IF YOU FREQUENTLY Google language-related questions, whether out of interest or need, you’ve probably seen an advertisement for Grammarly, an automated grammar-checker. In ubiquitous YouTube spots Grammarly touts its ability not only to fix mistakes, but to improve style and polish too. Over more than a decade it has sprawled into many applications: it can check emails, phone messages or longer texts composed in Microsoft Word and Google Docs, among other formats.

Listen to this story.

Enjoy more audio and podcasts on iOS or Android.

Does it achieve what it purports to? Sometimes. But sometimes Grammarly doesn’t do what it should, and sometimes it even does what it shouldn’t. These strengths and failings hint at the essence of language and the peculiarity of human intelligence, as opposed to the artificial sort as it stands today.

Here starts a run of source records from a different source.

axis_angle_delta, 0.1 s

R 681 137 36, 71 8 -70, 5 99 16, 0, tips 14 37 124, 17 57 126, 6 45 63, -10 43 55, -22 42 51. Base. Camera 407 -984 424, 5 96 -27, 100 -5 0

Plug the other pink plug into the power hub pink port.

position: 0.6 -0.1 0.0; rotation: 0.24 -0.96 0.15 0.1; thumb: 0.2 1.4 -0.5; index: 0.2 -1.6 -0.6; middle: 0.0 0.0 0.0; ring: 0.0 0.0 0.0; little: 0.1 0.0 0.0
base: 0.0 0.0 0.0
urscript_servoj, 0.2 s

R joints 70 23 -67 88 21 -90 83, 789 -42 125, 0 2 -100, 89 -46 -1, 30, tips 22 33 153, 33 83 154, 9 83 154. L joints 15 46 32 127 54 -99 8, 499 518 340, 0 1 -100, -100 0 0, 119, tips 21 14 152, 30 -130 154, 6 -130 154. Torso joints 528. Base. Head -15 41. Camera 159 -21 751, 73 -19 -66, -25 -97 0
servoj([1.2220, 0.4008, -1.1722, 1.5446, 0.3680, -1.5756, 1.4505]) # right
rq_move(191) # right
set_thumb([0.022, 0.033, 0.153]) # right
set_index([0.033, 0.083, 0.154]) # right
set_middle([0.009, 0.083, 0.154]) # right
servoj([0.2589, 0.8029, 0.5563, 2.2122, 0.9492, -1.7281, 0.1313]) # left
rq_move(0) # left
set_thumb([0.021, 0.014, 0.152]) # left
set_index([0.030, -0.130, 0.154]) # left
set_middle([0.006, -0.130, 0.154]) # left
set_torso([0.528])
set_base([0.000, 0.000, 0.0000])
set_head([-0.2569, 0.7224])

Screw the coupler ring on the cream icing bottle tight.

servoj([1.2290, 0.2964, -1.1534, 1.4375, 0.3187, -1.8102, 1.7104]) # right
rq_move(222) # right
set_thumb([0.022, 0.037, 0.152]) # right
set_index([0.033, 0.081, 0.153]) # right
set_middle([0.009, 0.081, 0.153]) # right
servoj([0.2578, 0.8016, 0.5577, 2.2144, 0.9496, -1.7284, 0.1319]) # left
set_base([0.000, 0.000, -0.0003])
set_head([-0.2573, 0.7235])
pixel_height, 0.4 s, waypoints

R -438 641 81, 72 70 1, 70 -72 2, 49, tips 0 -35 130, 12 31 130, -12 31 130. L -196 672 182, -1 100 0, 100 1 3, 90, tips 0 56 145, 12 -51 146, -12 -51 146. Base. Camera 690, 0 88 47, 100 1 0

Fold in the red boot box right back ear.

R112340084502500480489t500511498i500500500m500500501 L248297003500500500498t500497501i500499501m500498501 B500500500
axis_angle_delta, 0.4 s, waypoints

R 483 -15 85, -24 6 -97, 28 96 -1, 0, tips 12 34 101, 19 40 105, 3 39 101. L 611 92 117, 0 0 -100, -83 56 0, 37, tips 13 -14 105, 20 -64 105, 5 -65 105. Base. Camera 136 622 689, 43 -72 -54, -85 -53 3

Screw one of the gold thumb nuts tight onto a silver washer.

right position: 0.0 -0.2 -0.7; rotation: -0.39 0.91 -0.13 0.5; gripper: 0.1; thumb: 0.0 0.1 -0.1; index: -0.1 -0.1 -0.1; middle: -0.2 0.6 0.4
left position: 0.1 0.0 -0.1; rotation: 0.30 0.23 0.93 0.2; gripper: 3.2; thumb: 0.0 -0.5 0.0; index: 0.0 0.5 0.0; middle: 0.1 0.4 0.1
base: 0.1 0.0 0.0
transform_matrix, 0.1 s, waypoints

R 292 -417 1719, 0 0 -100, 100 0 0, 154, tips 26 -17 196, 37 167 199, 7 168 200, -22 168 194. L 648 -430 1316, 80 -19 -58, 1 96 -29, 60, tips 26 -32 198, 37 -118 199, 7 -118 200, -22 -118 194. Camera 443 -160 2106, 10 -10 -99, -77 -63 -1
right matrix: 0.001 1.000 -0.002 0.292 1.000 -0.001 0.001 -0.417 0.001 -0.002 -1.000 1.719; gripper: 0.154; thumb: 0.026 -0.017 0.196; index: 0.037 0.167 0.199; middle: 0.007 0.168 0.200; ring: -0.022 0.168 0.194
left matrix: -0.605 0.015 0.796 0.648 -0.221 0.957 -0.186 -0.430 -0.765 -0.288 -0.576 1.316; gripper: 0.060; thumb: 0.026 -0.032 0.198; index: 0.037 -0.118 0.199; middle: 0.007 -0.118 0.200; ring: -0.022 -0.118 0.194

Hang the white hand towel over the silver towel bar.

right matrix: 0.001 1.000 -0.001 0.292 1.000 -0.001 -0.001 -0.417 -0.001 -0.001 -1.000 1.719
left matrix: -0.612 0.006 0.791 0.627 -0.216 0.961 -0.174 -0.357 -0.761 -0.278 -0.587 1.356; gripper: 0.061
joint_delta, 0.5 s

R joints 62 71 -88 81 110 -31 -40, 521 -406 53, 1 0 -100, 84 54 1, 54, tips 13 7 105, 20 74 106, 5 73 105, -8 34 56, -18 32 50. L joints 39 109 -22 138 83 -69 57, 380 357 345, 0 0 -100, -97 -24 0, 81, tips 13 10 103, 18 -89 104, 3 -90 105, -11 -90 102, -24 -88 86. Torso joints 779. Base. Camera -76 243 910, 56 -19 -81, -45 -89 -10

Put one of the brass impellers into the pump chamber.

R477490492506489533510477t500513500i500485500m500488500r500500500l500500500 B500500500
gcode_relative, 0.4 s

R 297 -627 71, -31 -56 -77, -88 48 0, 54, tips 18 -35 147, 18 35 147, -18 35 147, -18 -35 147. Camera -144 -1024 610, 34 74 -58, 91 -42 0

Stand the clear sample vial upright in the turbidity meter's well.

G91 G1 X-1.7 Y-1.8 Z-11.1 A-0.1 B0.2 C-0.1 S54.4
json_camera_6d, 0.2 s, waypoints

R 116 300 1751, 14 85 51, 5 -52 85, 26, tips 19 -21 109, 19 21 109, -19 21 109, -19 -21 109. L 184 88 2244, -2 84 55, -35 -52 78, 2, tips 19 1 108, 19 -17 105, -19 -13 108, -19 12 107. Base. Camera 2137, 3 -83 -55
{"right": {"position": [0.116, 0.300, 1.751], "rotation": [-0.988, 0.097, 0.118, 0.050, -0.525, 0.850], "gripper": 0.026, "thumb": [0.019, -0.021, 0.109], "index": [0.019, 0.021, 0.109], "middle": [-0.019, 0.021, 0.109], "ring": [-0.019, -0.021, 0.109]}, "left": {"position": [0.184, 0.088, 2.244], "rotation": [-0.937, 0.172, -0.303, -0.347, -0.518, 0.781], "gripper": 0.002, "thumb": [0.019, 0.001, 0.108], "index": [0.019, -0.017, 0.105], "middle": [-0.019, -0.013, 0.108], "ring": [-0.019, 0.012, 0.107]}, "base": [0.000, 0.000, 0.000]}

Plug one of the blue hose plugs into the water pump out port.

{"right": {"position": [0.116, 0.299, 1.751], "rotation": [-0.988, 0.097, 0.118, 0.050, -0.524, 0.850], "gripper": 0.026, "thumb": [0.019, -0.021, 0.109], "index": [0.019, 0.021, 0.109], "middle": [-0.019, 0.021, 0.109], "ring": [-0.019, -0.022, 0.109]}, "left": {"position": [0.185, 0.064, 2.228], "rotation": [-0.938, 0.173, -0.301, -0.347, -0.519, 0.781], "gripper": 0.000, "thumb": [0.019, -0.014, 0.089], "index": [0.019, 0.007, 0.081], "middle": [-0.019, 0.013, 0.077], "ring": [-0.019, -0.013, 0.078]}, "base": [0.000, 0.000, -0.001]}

Begin with the strengths. In a rough piece of student writing, Johnson counted 14 errors. Grammarly flagged five. For example, it sensibly suggested inserting a hyphen in “post cold war [world]”. It spotted a missing “the” in the phrase “with [the] European economy”. And it noticed an absent “about” in “wondering [about] the state of Europe”. By using Grammarly, the author of this essay could have avoided some red ink.

On the other hand, Grammarly has a problem with false positives, calling out mistakes that are not. The other two suggestions were not disastrous, but neither did they relate to “critical errors” as Grammarly maintains. In the assertion that enlargement had “created a fatigue” within the European Union, Grammarly needlessly suggested deleting the “a”. In another error-ridden sentence it recommended removing a comma, which fixed none of the problems. This false-positive tendency is not a deal-breaker for reasonably skilled writers who just want a second pair of eyes; you can dismiss any suggestion you like. But truly struggling scribblers might not know when Grammarly’s ideas would make their prose worse rather than better.

Then there are the false negatives, or the mistakes Grammarly fails to notice. Depending on the text, Grammarly can seem to miss more errors than it marks. The company’s chief executive, Brad Hoover, describes it as a “coach, not a crutch”—which sets expectations more appropriately than some of the ads do.

Artificial-intelligence systems like Grammarly are trained with data; for instance, translation software is fed sentences translated by humans. Grammarly’s training data involve a large number of standard error-free sentences (so it knows what good English should look like) and human-corrected sentences (so the software can find the patterns of fixes that human editors might make). Developers also manually add certain rules to the patterns Grammarly has taught itself. The software then looks at a user’s prose: if a string of words seems ungrammatical, it tries to spot how the putative mistake most closely resembles one from its training inputs.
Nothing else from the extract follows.